[R-sig-ME] Statistical significance of random-effects (lme4 or others)
Simon Harmel
@|m@h@rme| @end|ng |rom gm@||@com
Mon Sep 7 06:28:19 CEST 2020
Dear J,
My goal is not to do any comparison between any models. Rather, for each
model I want to know if the variance component is different from 0 or not.

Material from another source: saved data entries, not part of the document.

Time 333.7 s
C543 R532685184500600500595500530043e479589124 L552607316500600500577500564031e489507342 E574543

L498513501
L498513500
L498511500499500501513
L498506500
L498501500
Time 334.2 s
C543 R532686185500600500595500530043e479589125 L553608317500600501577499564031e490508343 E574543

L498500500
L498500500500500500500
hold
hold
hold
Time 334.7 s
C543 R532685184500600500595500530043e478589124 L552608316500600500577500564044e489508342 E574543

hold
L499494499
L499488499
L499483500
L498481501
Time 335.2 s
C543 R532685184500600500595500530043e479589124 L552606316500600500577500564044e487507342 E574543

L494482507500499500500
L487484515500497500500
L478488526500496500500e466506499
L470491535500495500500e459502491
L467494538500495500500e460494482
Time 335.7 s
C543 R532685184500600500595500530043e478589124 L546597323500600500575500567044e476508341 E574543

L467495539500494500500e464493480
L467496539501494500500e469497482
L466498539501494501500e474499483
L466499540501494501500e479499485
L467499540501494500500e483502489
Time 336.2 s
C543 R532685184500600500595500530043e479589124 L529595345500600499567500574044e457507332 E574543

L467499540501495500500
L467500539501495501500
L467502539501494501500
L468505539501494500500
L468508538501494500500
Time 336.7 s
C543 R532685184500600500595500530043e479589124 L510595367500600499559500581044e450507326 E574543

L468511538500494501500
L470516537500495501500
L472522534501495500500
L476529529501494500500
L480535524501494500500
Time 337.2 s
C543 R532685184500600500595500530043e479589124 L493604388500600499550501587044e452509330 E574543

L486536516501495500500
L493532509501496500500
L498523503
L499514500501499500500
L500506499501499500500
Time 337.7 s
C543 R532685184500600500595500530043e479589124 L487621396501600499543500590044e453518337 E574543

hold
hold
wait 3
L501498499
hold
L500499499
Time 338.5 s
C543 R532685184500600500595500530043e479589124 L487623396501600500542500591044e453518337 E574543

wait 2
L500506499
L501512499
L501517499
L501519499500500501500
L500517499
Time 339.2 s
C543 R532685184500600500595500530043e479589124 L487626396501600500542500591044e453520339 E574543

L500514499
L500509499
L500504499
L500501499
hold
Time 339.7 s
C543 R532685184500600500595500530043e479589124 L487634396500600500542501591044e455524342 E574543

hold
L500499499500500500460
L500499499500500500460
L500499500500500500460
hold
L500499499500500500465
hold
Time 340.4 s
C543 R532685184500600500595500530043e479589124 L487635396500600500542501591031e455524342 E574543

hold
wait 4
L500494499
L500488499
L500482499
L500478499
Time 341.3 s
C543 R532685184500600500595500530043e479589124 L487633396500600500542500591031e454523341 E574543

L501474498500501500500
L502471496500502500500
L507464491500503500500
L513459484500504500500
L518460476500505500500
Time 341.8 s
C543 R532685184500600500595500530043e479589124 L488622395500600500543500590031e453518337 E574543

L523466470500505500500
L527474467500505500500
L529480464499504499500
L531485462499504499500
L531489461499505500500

And what is a p-value for that.
On Sun, Sep 6, 2020 at 11:21 PM Juho Kristian Ruohonen <
juho.kristian.ruohonen using gmail.com> wrote:
> A non-statistician's two cents:
>
> 1. I'm not sure likelihood-ratio tests (LRTs) are valid at all for
> models fit using REML (rather than MLE). The anova() function seems to
> agree, given that its present version (4.0.2) refits the models using MLE
> in order to compare their deviances.
> 2. Even when the models have been fit using MLE, likelihood-ratio
> tests for variance components are only applicable in cases of a single
> variance component. In your case, this means a LRT can only be used for *m1
> vs ols1* and *m2 vs ols2*. There, you simply divide the p-value
> reported by *anova(m1, ols1) *and *anova(m2, ols2)* by two. Both are
> obviously extremely statistically significant. However, models *m3 *and
> *m4* both have two random effects. The last time I checked, the
> default assumption of a chi-squared deviance is no longer applicable in
> such cases, so the p-values reported by Stata and SPSS are only approximate
> and tend to be too conservative. Perhaps you might apply an information
> criterion instead, such as the AIC
> <https://bbolker.github.io/mixedmodels-misc/glmmFAQ.html#can-i-use-aic-for-mixed-models-how-do-i-count-the-number-of-degrees-of-freedom-for-a-random-effect>
> .
>
> Best,
>
> J
>
> ma 7. syysk. 2020 klo 6.48 Simon Harmel (sim.harmel using gmail.com) kirjoitti:
>
>> Dear Victor,
>>
>> I'm looking for the p-value for the "variance components", the variance
>> (or
>> sd) estimated for random-effects in the 4 models I showed?
>>
>> For example, for m1 I'm looking for the p-value for the terms shown below.
>>
>> Linear mixed model fit by REML ['lmerMod']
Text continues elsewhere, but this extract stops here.